A https://api.pwnedpasswords.com/SHA512containing hashes for all those files sure would be nice. One could then confirm that the download completed successfully (and that bitrot hadn't corrupted anything after the fact). That same SHA512 file could even be used to verify the single file, with some extra tooling.

One might also consider adding a SHA512.gpg file on top of that.

benblank commented 1 year ago

A https://api.pwnedpasswords.com/SHA512containing hashes for all those files

That's a really good idea. When I was creating this issue, I was thinking about how to continue halted downloads or update without a full re-download (potentially). A hash file would fit both those use-cases nicely!

troyhunt commented 1 year ago

We deliberately moved away from that model as creating a single monolithic file comprised of 1M+ constantly changing parts was a nightmare to maintain. The downloader here gets around that by pulling directly from the API which is also heavily cached at Cloudflare. That said, the original issue raised by @benblank needs to be addressed, copying @stebet on that one 🙂

stebet commented 1 year ago

I'll take a look at this. Thanks for the detailed report.
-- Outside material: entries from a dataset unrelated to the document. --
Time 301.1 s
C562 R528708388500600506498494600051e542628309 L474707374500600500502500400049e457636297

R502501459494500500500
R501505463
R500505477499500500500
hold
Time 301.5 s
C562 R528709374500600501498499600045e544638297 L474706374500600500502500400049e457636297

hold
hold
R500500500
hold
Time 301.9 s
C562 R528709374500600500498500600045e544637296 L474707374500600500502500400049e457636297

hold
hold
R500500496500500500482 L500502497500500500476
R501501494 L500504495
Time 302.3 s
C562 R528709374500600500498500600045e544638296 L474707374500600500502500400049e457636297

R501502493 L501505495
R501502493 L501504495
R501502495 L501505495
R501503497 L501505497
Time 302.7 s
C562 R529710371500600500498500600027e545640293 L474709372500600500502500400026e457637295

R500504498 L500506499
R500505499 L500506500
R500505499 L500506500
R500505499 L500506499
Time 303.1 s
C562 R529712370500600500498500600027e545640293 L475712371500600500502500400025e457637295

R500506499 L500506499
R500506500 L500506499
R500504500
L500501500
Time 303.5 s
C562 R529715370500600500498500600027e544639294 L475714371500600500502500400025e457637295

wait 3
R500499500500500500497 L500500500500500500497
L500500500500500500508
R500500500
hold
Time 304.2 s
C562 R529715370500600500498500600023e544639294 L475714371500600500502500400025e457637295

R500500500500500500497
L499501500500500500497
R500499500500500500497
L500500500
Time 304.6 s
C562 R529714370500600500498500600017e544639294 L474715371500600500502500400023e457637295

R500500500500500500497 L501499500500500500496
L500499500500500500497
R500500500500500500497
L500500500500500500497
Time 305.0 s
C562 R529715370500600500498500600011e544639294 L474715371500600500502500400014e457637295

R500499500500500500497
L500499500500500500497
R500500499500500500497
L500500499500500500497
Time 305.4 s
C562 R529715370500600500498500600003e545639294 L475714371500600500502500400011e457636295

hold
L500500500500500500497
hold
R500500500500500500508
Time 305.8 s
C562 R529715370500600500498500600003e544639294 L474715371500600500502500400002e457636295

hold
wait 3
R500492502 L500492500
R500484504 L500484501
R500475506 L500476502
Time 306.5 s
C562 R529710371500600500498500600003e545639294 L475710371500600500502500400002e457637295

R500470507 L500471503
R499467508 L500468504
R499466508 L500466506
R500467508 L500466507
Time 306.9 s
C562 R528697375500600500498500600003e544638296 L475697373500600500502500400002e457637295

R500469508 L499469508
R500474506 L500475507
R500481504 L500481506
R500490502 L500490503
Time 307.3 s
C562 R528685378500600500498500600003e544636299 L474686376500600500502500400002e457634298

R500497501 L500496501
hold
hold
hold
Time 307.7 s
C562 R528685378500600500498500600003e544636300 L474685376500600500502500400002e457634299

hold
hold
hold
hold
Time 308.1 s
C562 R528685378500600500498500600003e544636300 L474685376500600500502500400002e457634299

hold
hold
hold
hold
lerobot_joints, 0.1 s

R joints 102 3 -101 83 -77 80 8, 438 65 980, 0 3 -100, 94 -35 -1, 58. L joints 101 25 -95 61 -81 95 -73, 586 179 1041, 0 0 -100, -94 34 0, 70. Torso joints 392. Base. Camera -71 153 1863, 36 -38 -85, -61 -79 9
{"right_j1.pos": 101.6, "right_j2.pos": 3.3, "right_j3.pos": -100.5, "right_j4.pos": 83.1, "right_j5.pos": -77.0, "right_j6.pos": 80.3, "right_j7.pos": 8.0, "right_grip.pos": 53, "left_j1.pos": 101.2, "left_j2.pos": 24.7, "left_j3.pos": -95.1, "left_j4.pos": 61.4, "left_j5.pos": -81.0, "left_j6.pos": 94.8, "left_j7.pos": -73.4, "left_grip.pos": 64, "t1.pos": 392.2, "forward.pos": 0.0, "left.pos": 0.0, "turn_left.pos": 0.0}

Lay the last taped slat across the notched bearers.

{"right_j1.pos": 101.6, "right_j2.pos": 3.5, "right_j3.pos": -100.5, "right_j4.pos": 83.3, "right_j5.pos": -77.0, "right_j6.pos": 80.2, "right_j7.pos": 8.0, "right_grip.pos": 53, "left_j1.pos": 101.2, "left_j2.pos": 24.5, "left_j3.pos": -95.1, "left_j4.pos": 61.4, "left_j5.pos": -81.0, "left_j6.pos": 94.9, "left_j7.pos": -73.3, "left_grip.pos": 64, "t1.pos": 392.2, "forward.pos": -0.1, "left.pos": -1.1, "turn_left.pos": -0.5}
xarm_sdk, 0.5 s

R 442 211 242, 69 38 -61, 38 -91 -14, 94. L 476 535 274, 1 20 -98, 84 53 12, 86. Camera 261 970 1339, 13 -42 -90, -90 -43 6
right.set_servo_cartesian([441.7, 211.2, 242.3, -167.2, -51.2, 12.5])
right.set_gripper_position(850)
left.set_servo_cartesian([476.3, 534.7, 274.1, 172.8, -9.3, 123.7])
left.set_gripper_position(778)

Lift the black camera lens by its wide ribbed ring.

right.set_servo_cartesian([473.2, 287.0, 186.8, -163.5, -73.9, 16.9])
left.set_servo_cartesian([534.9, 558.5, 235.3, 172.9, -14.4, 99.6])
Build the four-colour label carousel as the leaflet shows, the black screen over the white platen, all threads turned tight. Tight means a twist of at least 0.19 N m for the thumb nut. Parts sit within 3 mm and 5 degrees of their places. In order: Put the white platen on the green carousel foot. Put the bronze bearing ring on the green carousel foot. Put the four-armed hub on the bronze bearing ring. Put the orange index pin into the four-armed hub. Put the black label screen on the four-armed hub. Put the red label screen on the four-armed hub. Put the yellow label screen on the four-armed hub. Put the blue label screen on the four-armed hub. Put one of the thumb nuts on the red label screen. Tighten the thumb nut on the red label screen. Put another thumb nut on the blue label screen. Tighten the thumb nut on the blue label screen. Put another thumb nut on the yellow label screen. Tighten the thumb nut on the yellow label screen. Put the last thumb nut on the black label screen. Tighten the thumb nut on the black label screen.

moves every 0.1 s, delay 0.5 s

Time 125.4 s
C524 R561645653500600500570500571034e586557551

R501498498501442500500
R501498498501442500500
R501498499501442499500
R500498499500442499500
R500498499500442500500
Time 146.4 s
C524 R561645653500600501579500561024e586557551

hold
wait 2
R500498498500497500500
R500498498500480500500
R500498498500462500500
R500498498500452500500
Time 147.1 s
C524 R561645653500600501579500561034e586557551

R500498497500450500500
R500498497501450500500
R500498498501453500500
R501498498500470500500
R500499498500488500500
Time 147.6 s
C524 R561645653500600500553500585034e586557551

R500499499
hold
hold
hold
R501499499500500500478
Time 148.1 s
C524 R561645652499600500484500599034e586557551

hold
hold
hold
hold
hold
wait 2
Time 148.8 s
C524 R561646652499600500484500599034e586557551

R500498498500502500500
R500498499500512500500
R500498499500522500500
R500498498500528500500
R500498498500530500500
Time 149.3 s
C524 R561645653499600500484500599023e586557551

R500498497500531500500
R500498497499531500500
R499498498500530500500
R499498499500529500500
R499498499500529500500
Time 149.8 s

tomudding commented 1 year ago

I had the same issue with v0.2.8 on my first run:

PwnedPasswords (In)Complete Download

Second run did not have this problem.

henricj commented 1 year ago

We deliberately moved away from that model as creating a single monolithic file comprised of 1M+ constantly changing parts was a nightmare to maintain. The downloader here gets around that by pulling directly from the API which is also heavily cached at Cloudflare. That said, the original issue raised by @benblank needs to be addressed, copying @stebet on that one 🙂

Is there some way for the downloader to know that one has at gotten a valid chunk downloaded? Reading them all, waiting a while, and then reading each chunk again to compare (repeating the process until two sequential downloads of a given chunk match) is the only thing I could think of, and is slow and wasteful of resources. IIRC, CloudFlare passes through custom headers, so a per-chunk x-hibp-digest: sha256=XXXX= should be possible without too much fuss.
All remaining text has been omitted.